Setting Up Dynamic Sitemaps for Composable CMS

Q: How do I validate a dynamic sitemap without triggering a full site rebuild?

Use xmllint for schema validation and curl -I to verify HTTP 200 plus correct Content-Type: application/xml headers at the edge. Run these checks in a pre-deploy CI step against your staging URL.

Q: What is the maximum URL count per sitemap file for optimal crawling?

Limit each file to 50,000 URLs or 50 MB uncompressed. Split larger datasets into indexed sitemaps using a master sitemap-index.xml to preserve crawl efficiency.

Q: How do I handle draft or scheduled content in a composable CMS sitemap?

Filter by status=published and publishDate <= now in your API query. Exclude draft and scheduled records server-side during serialization to prevent premature indexing.

Q: What rollback strategy works best if the dynamic sitemap endpoint fails?

Deploy a CI-generated static sitemap-fallback.xml to the CDN root. Route /sitemap.xml to it via health-check middleware that monitors origin HTTP response codes and activates automatically on 5xx or timeouts.
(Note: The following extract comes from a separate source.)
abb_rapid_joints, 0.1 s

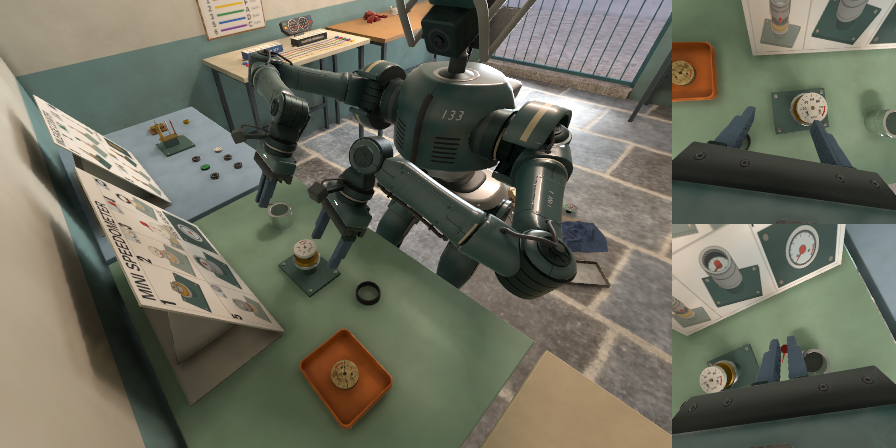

A dynamic XML sitemap in a composable CMS must do three things simultaneously: reflect the live published state of the content API, stay visible at the edge without hammering the origin, and remain valid XML that Googlebot can parse without error.

When to use this approach

Apply a fully dynamic, API-driven sitemap when:

Content editors publish or unpublish several times a day and a build-time static sitemap would go stale within hours.
Your CMS serves multiple content types (articles, product pages, taxonomy pages) whose URL shapes differ and cannot be safely hardcoded.
You are already using incremental static regeneration and need the sitemap to follow the same revalidation cadence as the pages it references.

Step 1 — Map CMS content types to canonical URLs

Before writing any sitemap code, audit which content types the CMS exposes and what their published URL shapes look like.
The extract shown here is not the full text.